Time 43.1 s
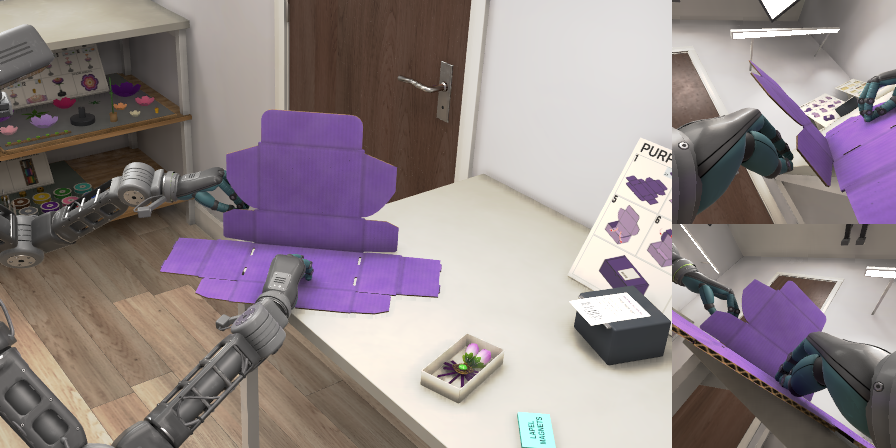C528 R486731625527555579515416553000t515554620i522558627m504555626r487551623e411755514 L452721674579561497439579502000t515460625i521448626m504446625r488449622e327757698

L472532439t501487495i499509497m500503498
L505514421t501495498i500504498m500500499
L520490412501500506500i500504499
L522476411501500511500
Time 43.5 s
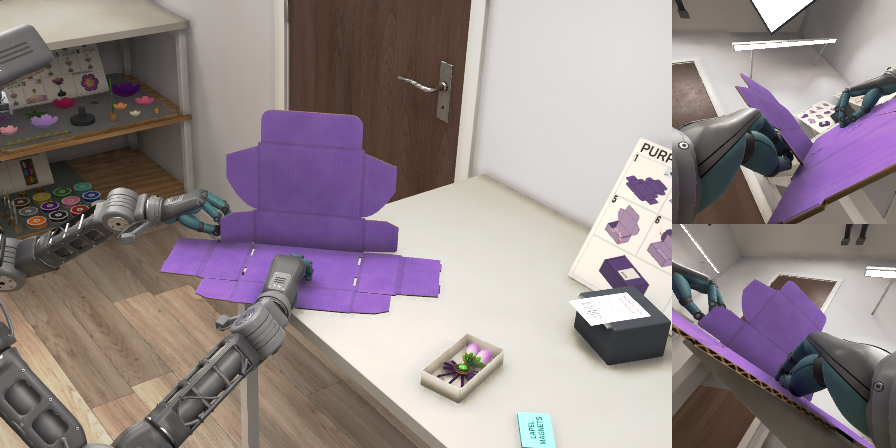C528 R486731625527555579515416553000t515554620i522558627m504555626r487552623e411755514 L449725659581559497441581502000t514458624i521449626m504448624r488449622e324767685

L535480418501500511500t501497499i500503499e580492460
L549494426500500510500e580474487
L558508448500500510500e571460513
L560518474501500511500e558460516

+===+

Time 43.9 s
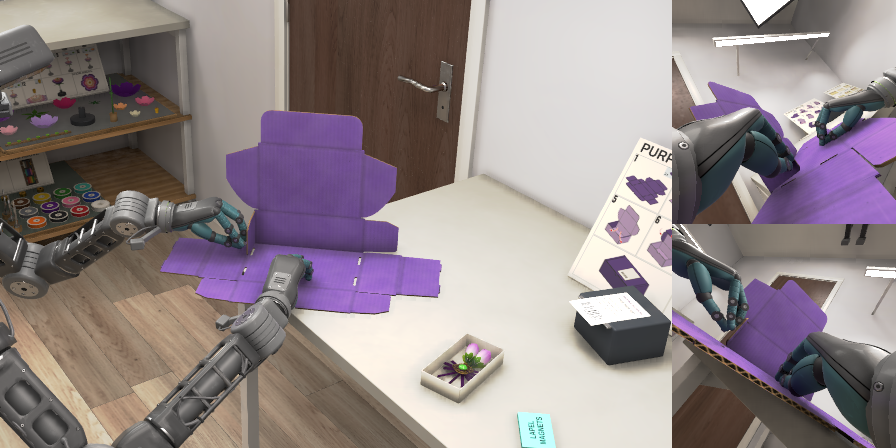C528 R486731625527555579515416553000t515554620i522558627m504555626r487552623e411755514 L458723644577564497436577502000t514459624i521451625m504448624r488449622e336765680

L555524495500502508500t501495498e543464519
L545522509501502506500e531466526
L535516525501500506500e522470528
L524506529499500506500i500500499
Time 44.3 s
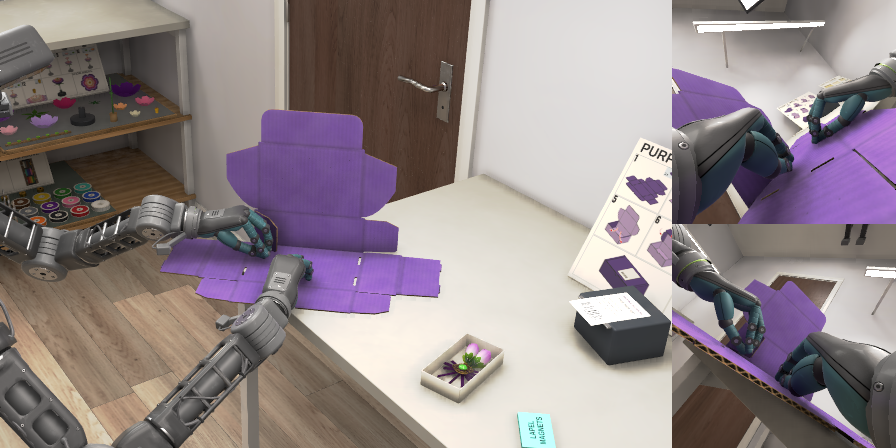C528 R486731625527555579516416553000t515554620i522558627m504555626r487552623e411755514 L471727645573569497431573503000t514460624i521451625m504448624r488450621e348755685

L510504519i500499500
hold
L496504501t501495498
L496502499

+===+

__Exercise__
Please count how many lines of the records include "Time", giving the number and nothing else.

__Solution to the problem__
4